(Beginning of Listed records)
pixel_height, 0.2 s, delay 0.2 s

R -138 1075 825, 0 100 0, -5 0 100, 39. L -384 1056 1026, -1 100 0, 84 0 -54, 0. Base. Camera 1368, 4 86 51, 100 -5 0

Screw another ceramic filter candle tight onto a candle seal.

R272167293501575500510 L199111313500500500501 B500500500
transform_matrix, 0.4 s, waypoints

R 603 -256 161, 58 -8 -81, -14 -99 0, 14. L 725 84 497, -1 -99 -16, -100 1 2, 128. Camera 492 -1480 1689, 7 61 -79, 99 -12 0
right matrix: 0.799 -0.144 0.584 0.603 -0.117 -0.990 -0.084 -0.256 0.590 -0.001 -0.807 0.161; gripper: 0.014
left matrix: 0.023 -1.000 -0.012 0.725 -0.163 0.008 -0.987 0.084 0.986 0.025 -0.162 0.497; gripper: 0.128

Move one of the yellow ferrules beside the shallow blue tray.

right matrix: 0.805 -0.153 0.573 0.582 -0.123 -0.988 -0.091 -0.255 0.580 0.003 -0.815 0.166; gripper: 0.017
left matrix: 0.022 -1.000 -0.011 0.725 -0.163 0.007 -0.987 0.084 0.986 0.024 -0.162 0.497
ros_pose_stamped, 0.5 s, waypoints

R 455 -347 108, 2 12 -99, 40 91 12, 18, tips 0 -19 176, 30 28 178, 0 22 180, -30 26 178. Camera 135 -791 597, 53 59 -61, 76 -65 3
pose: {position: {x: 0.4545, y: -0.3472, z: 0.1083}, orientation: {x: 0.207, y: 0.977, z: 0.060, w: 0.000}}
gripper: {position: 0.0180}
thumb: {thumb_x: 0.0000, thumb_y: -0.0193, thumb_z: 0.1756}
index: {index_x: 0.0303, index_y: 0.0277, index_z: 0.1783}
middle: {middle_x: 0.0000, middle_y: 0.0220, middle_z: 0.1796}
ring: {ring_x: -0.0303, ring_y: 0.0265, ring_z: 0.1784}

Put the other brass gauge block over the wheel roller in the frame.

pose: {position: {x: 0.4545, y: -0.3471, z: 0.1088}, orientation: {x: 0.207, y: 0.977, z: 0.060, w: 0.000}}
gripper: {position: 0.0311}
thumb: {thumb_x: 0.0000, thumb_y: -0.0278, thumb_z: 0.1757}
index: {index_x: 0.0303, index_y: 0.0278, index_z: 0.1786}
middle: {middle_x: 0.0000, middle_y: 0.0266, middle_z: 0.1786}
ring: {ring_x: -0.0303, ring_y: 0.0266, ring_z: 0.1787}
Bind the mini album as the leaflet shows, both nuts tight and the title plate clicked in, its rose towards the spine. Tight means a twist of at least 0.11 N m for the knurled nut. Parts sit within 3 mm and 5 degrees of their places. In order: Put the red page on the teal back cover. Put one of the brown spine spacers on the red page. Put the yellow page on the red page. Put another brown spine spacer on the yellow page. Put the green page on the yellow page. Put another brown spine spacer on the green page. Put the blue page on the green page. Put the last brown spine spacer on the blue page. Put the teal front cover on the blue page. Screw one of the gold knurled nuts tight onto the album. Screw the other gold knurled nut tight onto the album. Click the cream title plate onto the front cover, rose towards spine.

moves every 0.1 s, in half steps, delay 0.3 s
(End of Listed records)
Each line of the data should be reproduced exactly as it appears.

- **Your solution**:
pixel_height, 0.2 s, delay 0.2 s

R -138 1075 825, 0 100 0, -5 0 100, 39. L -384 1056 1026, -1 100 0, 84 0 -54, 0. Base. Camera 1368, 4 86 51, 100 -5 0

Screw another ceramic filter candle tight onto a candle seal.

R272167293501575500510 L199111313500500500501 B500500500
transform_matrix, 0.4 s, waypoints

R 603 -256 161, 58 -8 -81, -14 -99 0, 14. L 725 84 497, -1 -99 -16, -100 1 2, 128. Camera 492 -1480 1689, 7 61 -79, 99 -12 0
right matrix: 0.799 -0.144 0.584 0.603 -0.117 -0.990 -0.084 -0.256 0.590 -0.001 -0.807 0.161; gripper: 0.014
left matrix: 0.023 -1.000 -0.012 0.725 -0.163 0.008 -0.987 0.084 0.986 0.025 -0.162 0.497; gripper: 0.128

Move one of the yellow ferrules beside the shallow blue tray.

right matrix: 0.805 -0.153 0.573 0.582 -0.123 -0.988 -0.091 -0.255 0.580 0.003 -0.815 0.166; gripper: 0.017
left matrix: 0.022 -1.000 -0.011 0.725 -0.163 0.007 -0.987 0.084 0.986 0.024 -0.162 0.497
ros_pose_stamped, 0.5 s, waypoints

R 455 -347 108, 2 12 -99, 40 91 12, 18, tips 0 -19 176, 30 28 178, 0 22 180, -30 26 178. Camera 135 -791 597, 53 59 -61, 76 -65 3
pose: {position: {x: 0.4545, y: -0.3472, z: 0.1083}, orientation: {x: 0.207, y: 0.977, z: 0.060, w: 0.000}}
gripper: {position: 0.0180}
thumb: {thumb_x: 0.0000, thumb_y: -0.0193, thumb_z: 0.1756}
index: {index_x: 0.0303, index_y: 0.0277, index_z: 0.1783}
middle: {middle_x: 0.0000, middle_y: 0.0220, middle_z: 0.1796}
ring: {ring_x: -0.0303, ring_y: 0.0265, ring_z: 0.1784}

Put the other brass gauge block over the wheel roller in the frame.

pose: {position: {x: 0.4545, y: -0.3471, z: 0.1088}, orientation: {x: 0.207, y: 0.977, z: 0.060, w: 0.000}}
gripper: {position: 0.0311}
thumb: {thumb_x: 0.0000, thumb_y: -0.0278, thumb_z: 0.1757}
index: {index_x: 0.0303, index_y: 0.0278, index_z: 0.1786}
middle: {middle_x: 0.0000, middle_y: 0.0266, middle_z: 0.1786}
ring: {ring_x: -0.0303, ring_y: 0.0266, ring_z: 0.1787}
Bind the mini album as the leaflet shows, both nuts tight and the title plate clicked in, its rose towards the spine. Tight means a twist of at least 0.11 N m for the knurled nut. Parts sit within 3 mm and 5 degrees of their places. In order: Put the red page on the teal back cover. Put one of the brown spine spacers on the red page. Put the yellow page on the red page. Put another brown spine spacer on the yellow page. Put the green page on the yellow page. Put another brown spine spacer on the green page. Put the blue page on the green page. Put the last brown spine spacer on the blue page. Put the teal front cover on the blue page. Screw one of the gold knurled nuts tight onto the album. Screw the other gold knurled nut tight onto the album. Click the cream title plate onto the front cover, rose towards spine.

moves every 0.1 s, in half steps, delay 0.3 s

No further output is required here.